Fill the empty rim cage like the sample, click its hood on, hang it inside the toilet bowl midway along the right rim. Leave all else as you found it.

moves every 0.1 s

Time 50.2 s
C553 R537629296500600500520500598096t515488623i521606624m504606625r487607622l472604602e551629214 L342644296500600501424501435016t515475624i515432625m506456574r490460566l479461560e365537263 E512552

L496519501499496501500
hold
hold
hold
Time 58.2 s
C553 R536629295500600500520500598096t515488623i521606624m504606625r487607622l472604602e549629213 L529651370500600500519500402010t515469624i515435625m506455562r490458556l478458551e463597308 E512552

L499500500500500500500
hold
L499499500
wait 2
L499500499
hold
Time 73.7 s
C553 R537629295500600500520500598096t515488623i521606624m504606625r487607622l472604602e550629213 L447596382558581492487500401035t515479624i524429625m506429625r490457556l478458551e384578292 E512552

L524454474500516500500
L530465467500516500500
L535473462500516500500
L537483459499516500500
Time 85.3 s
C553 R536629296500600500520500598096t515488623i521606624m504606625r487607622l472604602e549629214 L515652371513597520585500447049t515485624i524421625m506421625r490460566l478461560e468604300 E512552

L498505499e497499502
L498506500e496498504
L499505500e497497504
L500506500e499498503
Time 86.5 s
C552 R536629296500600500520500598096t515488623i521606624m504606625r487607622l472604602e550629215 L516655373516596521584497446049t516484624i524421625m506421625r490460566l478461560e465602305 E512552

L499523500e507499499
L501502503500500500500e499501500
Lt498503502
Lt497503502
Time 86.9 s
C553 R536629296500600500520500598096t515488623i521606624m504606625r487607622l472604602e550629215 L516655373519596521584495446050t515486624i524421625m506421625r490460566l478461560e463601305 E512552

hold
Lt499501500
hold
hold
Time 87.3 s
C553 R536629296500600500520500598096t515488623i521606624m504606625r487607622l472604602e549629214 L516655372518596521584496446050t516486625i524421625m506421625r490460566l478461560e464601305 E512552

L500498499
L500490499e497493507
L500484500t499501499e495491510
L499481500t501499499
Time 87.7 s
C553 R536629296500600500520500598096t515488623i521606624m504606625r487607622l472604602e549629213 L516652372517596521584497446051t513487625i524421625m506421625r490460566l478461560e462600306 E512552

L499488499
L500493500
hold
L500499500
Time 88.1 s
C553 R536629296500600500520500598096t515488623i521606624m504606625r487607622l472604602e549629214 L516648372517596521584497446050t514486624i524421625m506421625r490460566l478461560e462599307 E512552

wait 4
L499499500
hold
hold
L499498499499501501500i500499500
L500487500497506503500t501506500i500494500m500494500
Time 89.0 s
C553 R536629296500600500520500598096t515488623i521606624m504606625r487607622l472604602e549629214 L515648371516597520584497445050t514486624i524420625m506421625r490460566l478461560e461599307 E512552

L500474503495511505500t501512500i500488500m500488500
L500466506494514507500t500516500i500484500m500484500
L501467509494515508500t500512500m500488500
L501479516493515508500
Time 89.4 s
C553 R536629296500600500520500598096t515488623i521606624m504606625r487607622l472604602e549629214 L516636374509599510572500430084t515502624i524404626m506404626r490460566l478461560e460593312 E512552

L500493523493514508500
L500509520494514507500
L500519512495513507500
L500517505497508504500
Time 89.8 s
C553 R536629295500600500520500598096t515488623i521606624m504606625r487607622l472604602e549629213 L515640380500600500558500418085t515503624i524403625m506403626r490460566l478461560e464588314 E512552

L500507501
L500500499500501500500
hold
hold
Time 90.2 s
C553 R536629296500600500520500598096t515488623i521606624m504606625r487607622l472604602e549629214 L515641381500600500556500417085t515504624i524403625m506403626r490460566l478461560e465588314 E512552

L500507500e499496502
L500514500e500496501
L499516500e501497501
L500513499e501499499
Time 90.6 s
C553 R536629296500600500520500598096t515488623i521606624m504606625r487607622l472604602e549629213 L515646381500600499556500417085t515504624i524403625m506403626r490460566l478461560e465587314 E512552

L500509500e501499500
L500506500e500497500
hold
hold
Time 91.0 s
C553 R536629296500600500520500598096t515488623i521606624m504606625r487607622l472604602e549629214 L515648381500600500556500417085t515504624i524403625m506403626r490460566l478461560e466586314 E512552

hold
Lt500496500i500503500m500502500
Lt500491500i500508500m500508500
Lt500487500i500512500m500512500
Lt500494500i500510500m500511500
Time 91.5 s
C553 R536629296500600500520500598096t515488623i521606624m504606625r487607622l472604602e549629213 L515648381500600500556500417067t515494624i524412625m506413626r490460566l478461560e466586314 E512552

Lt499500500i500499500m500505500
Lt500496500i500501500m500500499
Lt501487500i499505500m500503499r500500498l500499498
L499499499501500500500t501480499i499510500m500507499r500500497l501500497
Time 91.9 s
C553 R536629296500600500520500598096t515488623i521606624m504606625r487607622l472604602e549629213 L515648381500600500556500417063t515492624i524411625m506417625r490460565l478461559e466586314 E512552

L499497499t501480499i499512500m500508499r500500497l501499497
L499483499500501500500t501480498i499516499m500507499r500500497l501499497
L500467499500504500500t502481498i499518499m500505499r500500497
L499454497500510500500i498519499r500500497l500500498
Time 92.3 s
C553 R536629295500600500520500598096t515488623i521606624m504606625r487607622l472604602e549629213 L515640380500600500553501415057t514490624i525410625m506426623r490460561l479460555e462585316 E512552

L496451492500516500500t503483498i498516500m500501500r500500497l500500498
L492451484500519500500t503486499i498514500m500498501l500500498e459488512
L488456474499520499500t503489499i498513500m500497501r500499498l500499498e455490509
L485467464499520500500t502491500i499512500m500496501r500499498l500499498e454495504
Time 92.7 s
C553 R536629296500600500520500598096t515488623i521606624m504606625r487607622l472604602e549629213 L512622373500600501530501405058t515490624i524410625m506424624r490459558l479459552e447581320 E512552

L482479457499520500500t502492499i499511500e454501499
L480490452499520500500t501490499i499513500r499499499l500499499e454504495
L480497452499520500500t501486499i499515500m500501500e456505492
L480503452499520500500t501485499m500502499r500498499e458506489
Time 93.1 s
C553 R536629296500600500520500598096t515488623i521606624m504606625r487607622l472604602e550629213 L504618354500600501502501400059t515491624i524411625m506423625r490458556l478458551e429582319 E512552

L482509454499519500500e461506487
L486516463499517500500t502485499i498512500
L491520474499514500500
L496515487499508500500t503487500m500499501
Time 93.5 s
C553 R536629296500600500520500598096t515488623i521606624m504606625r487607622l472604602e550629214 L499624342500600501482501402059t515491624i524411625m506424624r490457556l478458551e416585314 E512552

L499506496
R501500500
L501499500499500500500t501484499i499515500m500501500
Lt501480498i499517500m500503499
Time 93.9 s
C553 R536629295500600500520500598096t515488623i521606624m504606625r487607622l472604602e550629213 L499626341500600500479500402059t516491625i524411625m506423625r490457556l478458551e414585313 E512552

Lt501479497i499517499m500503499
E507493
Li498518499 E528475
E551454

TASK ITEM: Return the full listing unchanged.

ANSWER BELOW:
Fill the empty rim cage like the sample, click its hood on, hang it inside the toilet bowl midway along the right rim. Leave all else as you found it.

moves every 0.1 s

Time 50.2 s
C553 R537629296500600500520500598096t515488623i521606624m504606625r487607622l472604602e551629214 L342644296500600501424501435016t515475624i515432625m506456574r490460566l479461560e365537263 E512552

L496519501499496501500
hold
hold
hold
Time 58.2 s
C553 R536629295500600500520500598096t515488623i521606624m504606625r487607622l472604602e549629213 L529651370500600500519500402010t515469624i515435625m506455562r490458556l478458551e463597308 E512552

L499500500500500500500
hold
L499499500
wait 2
L499500499
hold
Time 73.7 s
C553 R537629295500600500520500598096t515488623i521606624m504606625r487607622l472604602e550629213 L447596382558581492487500401035t515479624i524429625m506429625r490457556l478458551e384578292 E512552

L524454474500516500500
L530465467500516500500
L535473462500516500500
L537483459499516500500
Time 85.3 s
C553 R536629296500600500520500598096t515488623i521606624m504606625r487607622l472604602e549629214 L515652371513597520585500447049t515485624i524421625m506421625r490460566l478461560e468604300 E512552

L498505499e497499502
L498506500e496498504
L499505500e497497504
L500506500e499498503
Time 86.5 s
C552 R536629296500600500520500598096t515488623i521606624m504606625r487607622l472604602e550629215 L516655373516596521584497446049t516484624i524421625m506421625r490460566l478461560e465602305 E512552

L499523500e507499499
L501502503500500500500e499501500
Lt498503502
Lt497503502
Time 86.9 s
C553 R536629296500600500520500598096t515488623i521606624m504606625r487607622l472604602e550629215 L516655373519596521584495446050t515486624i524421625m506421625r490460566l478461560e463601305 E512552

hold
Lt499501500
hold
hold
Time 87.3 s
C553 R536629296500600500520500598096t515488623i521606624m504606625r487607622l472604602e549629214 L516655372518596521584496446050t516486625i524421625m506421625r490460566l478461560e464601305 E512552

L500498499
L500490499e497493507
L500484500t499501499e495491510
L499481500t501499499
Time 87.7 s
C553 R536629296500600500520500598096t515488623i521606624m504606625r487607622l472604602e549629213 L516652372517596521584497446051t513487625i524421625m506421625r490460566l478461560e462600306 E512552

L499488499
L500493500
hold
L500499500
Time 88.1 s
C553 R536629296500600500520500598096t515488623i521606624m504606625r487607622l472604602e549629214 L516648372517596521584497446050t514486624i524421625m506421625r490460566l478461560e462599307 E512552

wait 4
L499499500
hold
hold
L499498499499501501500i500499500
L500487500497506503500t501506500i500494500m500494500
Time 89.0 s
C553 R536629296500600500520500598096t515488623i521606624m504606625r487607622l472604602e549629214 L515648371516597520584497445050t514486624i524420625m506421625r490460566l478461560e461599307 E512552

L500474503495511505500t501512500i500488500m500488500
L500466506494514507500t500516500i500484500m500484500
L501467509494515508500t500512500m500488500
L501479516493515508500
Time 89.4 s
C553 R536629296500600500520500598096t515488623i521606624m504606625r487607622l472604602e549629214 L516636374509599510572500430084t515502624i524404626m506404626r490460566l478461560e460593312 E512552

L500493523493514508500
L500509520494514507500
L500519512495513507500
L500517505497508504500
Time 89.8 s
C553 R536629295500600500520500598096t515488623i521606624m504606625r487607622l472604602e549629213 L515640380500600500558500418085t515503624i524403625m506403626r490460566l478461560e464588314 E512552

L500507501
L500500499500501500500
hold
hold
Time 90.2 s
C553 R536629296500600500520500598096t515488623i521606624m504606625r487607622l472604602e549629214 L515641381500600500556500417085t515504624i524403625m506403626r490460566l478461560e465588314 E512552

L500507500e499496502
L500514500e500496501
L499516500e501497501
L500513499e501499499
Time 90.6 s
C553 R536629296500600500520500598096t515488623i521606624m504606625r487607622l472604602e549629213 L515646381500600499556500417085t515504624i524403625m506403626r490460566l478461560e465587314 E512552

L500509500e501499500
L500506500e500497500
hold
hold
Time 91.0 s
C553 R536629296500600500520500598096t515488623i521606624m504606625r487607622l472604602e549629214 L515648381500600500556500417085t515504624i524403625m506403626r490460566l478461560e466586314 E512552

hold
Lt500496500i500503500m500502500
Lt500491500i500508500m500508500
Lt500487500i500512500m500512500
Lt500494500i500510500m500511500
Time 91.5 s
C553 R536629296500600500520500598096t515488623i521606624m504606625r487607622l472604602e549629213 L515648381500600500556500417067t515494624i524412625m506413626r490460566l478461560e466586314 E512552

Lt499500500i500499500m500505500
Lt500496500i500501500m500500499
Lt501487500i499505500m500503499r500500498l500499498
L499499499501500500500t501480499i499510500m500507499r500500497l501500497
Time 91.9 s
C553 R536629296500600500520500598096t515488623i521606624m504606625r487607622l472604602e549629213 L515648381500600500556500417063t515492624i524411625m506417625r490460565l478461559e466586314 E512552

L499497499t501480499i499512500m500508499r500500497l501499497
L499483499500501500500t501480498i499516499m500507499r500500497l501499497
L500467499500504500500t502481498i499518499m500505499r500500497
L499454497500510500500i498519499r500500497l500500498
Time 92.3 s
C553 R536629295500600500520500598096t515488623i521606624m504606625r487607622l472604602e549629213 L515640380500600500553501415057t514490624i525410625m506426623r490460561l479460555e462585316 E512552

L496451492500516500500t503483498i498516500m500501500r500500497l500500498
L492451484500519500500t503486499i498514500m500498501l500500498e459488512
L488456474499520499500t503489499i498513500m500497501r500499498l500499498e455490509
L485467464499520500500t502491500i499512500m500496501r500499498l500499498e454495504
Time 92.7 s
C553 R536629296500600500520500598096t515488623i521606624m504606625r487607622l472604602e549629213 L512622373500600501530501405058t515490624i524410625m506424624r490459558l479459552e447581320 E512552

L482479457499520500500t502492499i499511500e454501499
L480490452499520500500t501490499i499513500r499499499l500499499e454504495
L480497452499520500500t501486499i499515500m500501500e456505492
L480503452499520500500t501485499m500502499r500498499e458506489
Time 93.1 s
C553 R536629296500600500520500598096t515488623i521606624m504606625r487607622l472604602e550629213 L504618354500600501502501400059t515491624i524411625m506423625r490458556l478458551e429582319 E512552

L482509454499519500500e461506487
L486516463499517500500t502485499i498512500
L491520474499514500500
L496515487499508500500t503487500m500499501
Time 93.5 s
C553 R536629296500600500520500598096t515488623i521606624m504606625r487607622l472604602e550629214 L499624342500600501482501402059t515491624i524411625m506424624r490457556l478458551e416585314 E512552

L499506496
R501500500
L501499500499500500500t501484499i499515500m500501500
Lt501480498i499517500m500503499
Time 93.9 s
C553 R536629295500600500520500598096t515488623i521606624m504606625r487607622l472604602e550629213 L499626341500600500479500402059t516491625i524411625m506423625r490457556l478458551e414585313 E512552

Lt501479497i499517499m500503499
E507493
Li498518499 E528475
E551454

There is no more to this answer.